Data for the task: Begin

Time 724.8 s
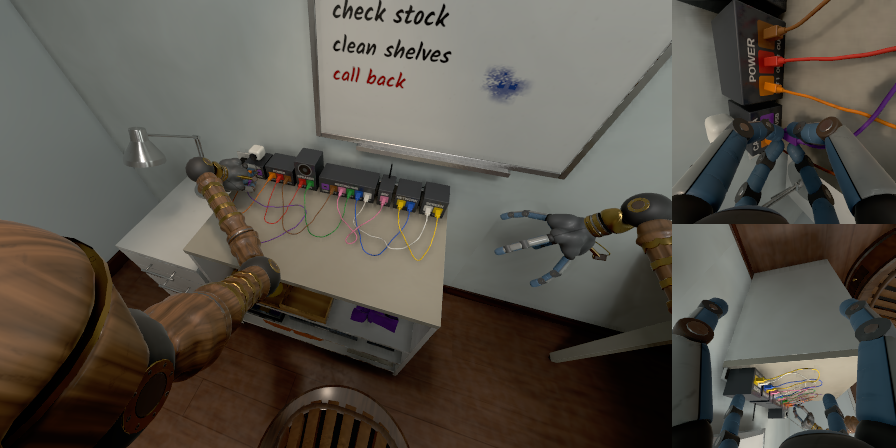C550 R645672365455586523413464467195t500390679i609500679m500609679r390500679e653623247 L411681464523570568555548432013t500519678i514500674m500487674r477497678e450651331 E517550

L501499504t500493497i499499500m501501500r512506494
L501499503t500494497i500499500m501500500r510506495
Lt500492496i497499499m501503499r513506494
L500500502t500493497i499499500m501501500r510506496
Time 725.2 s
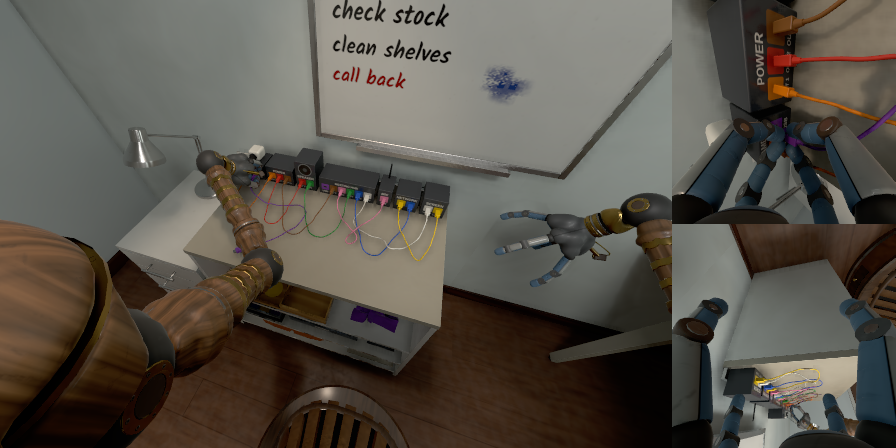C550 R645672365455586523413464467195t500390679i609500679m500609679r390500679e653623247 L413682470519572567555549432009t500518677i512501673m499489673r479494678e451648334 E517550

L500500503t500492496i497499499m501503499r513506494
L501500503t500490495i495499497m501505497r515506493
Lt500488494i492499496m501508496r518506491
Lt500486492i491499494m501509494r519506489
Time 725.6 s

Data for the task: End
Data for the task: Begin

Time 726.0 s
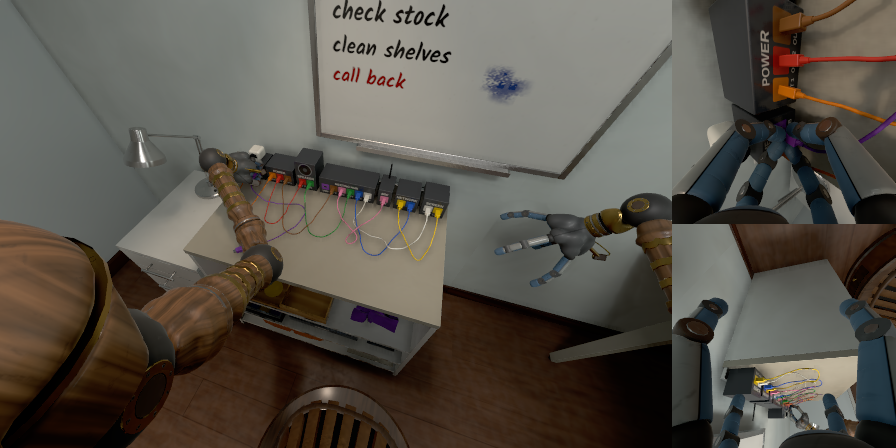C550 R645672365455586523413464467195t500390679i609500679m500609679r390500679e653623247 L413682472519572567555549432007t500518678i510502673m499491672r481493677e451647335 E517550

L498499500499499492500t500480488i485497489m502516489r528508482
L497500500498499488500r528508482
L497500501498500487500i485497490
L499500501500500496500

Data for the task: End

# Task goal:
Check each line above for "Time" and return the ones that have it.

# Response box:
Time 724.8 s
Time 725.2 s
Time 725.6 s
Time 726.0 s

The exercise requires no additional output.